2011 - Ken Jennings lost to IBM's "Watson" in Jeopardy
2014 - Generative Adversarial Networks (GANs) were invented
2015 - OpenAI was founded by Elon Musk and IIya Sutskever (former employee of Larry Page - Google)
2017 - "Transformers" were introduced which led to Large Language Models (LLMs) like GPT-3 being born
2019 - OpenAI released GPT-2
2020 - OpenAI released GPT-3
2023 - OpenAI released GPT-4
What is Generative AI?
--------------------------------
- Generative AI is a subset of artificial intelligence
- there are (3) main types of Generative AI
[ Generative Adversarial Networks - GANs ]
- use two neural networks: one called generator and one called the discriminator.
- The generator network generates fake data based off of the training data set. The discriminator tries to identify fake data.

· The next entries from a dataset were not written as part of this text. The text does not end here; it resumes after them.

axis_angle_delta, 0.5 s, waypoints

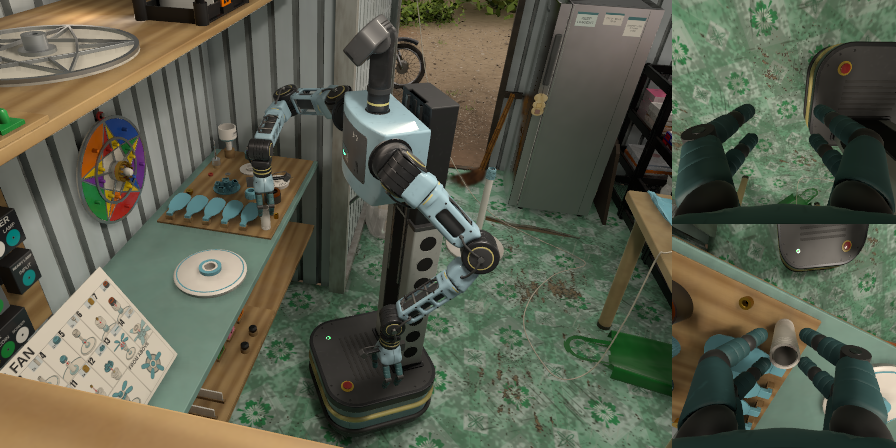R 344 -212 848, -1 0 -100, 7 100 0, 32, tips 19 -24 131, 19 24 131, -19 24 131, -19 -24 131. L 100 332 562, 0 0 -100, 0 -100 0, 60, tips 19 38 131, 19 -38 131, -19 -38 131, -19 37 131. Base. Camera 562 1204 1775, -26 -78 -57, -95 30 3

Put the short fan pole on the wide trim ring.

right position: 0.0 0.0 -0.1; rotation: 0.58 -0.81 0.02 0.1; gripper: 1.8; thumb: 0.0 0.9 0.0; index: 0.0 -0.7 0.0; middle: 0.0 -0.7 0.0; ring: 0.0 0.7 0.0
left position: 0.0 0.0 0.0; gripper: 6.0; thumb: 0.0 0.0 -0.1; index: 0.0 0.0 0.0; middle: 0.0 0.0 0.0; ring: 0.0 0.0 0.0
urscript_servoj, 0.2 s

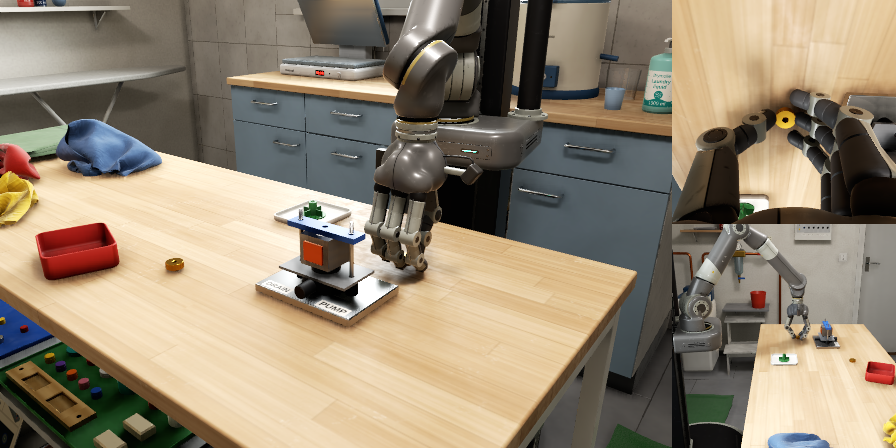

- These networks are adversarial in nature as the generator attempts to create data that is indistinguishable from the real data and the discriminator attempts to discern if the data is real or fake
[ Variational Autoencoders - VANs ]
- use two networks are well: one for encoding and one for decoding. In one sense the encoding network simplifies the input by reducing the data into a lower-dimensional representation. The decoding network then maps this lower-dimensional representation back to the original data space. The whole point of this is to be able to generate new data through sampling
[ Transformer-Based Language Models ]
- learn the distribution of data
- examples are ChatGPT, OpenAI Codex
Core Large Language Model Architecture
-------------------------------------------------------
- LLMs are models that simply strive to generate text by leveraging probabilities and predefined rules
Recurring Neural Networks (RNNs) - a subset of neural language models that helped expand LLMs capability of handling long-range dependencies in sequences of text; only able to process words one at a time; this limits how well it can understand relationships between large text based datasets
Long Short-Term Memory (LSTM) Networks - advancement of RNNs that helped address some of the limitations of RNNs when it comes to remembering context across long sequences
Transformers - quantum leap in advancing LLMs; able to process entire corpuses in parallel using self-attention mechanisms to better understand words and how they relate to one another
Transformers have found numerous applications in various aspects of NLP, improving upon the performance of previous models:
Language translation
Text summarization
Sentiment analysis
Question answering
[ Transformer Architecture ]
1) Input Embedding - take raw input and convert each token (character, word, or symbol) into a high-dimensional vector; this representation provides key context around the semantic and syntactic essence of each token; words are translated into numerical arrays (vectors) which serve as digital representations of words or entire sentences. Within these arrays, the meaning and nuanced context of the text are encapsulated, creating a multi-dimensional space where the richness of language is encoded in numerical form (perfect for machine processing)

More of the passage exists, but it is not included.